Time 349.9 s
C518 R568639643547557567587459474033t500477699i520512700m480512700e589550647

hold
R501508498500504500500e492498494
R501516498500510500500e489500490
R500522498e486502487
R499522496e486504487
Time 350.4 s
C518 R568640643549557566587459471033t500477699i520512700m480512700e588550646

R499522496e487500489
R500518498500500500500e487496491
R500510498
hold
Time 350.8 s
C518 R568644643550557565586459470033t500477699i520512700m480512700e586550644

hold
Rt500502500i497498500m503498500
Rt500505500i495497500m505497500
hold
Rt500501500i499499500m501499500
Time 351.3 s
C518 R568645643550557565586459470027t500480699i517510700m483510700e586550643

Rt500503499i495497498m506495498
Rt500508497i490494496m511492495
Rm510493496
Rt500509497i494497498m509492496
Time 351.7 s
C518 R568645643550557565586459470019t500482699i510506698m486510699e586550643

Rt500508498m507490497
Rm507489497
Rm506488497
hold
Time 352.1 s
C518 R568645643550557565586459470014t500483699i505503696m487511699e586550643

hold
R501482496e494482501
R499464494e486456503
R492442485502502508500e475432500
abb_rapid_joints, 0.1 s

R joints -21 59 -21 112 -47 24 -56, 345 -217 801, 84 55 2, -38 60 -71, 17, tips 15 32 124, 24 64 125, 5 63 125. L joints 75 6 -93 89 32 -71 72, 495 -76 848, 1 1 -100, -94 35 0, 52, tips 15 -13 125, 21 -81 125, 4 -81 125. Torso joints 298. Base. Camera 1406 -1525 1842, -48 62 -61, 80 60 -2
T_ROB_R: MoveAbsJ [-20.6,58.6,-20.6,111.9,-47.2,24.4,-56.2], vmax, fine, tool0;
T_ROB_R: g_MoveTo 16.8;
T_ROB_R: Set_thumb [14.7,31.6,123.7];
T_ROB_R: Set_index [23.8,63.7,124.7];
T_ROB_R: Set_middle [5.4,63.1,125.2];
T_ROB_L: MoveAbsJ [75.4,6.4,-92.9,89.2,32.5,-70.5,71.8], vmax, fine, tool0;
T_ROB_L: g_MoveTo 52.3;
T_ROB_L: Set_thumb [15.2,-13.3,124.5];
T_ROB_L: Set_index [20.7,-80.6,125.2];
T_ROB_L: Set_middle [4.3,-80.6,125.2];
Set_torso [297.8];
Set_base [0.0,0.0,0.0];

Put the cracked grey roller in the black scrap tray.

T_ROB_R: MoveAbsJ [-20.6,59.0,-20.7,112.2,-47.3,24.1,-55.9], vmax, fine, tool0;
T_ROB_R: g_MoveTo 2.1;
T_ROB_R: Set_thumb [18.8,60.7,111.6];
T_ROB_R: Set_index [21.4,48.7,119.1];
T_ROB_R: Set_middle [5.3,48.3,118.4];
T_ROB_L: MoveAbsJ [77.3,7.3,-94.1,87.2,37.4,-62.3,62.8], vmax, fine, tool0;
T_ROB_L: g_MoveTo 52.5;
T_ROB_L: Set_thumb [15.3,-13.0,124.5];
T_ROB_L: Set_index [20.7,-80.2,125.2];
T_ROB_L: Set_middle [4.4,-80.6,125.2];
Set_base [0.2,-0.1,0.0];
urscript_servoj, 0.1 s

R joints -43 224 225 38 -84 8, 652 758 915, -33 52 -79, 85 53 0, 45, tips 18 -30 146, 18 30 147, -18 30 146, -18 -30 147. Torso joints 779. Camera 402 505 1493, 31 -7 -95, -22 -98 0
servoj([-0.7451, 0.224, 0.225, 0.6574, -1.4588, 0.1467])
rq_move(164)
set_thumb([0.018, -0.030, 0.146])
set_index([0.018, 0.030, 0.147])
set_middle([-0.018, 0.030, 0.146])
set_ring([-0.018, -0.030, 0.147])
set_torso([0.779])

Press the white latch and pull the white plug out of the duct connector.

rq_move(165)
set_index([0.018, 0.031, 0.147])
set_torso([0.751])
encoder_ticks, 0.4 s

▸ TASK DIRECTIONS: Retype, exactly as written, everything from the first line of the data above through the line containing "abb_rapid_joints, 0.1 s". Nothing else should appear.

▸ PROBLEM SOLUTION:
Time 349.9 s
C518 R568639643547557567587459474033t500477699i520512700m480512700e589550647

hold
R501508498500504500500e492498494
R501516498500510500500e489500490
R500522498e486502487
R499522496e486504487
Time 350.4 s
C518 R568640643549557566587459471033t500477699i520512700m480512700e588550646

R499522496e487500489
R500518498500500500500e487496491
R500510498
hold
Time 350.8 s
C518 R568644643550557565586459470033t500477699i520512700m480512700e586550644

hold
Rt500502500i497498500m503498500
Rt500505500i495497500m505497500
hold
Rt500501500i499499500m501499500
Time 351.3 s
C518 R568645643550557565586459470027t500480699i517510700m483510700e586550643

Rt500503499i495497498m506495498
Rt500508497i490494496m511492495
Rm510493496
Rt500509497i494497498m509492496
Time 351.7 s
C518 R568645643550557565586459470019t500482699i510506698m486510699e586550643

Rt500508498m507490497
Rm507489497
Rm506488497
hold
Time 352.1 s
C518 R568645643550557565586459470014t500483699i505503696m487511699e586550643

hold
R501482496e494482501
R499464494e486456503
R492442485502502508500e475432500
abb_rapid_joints, 0.1 s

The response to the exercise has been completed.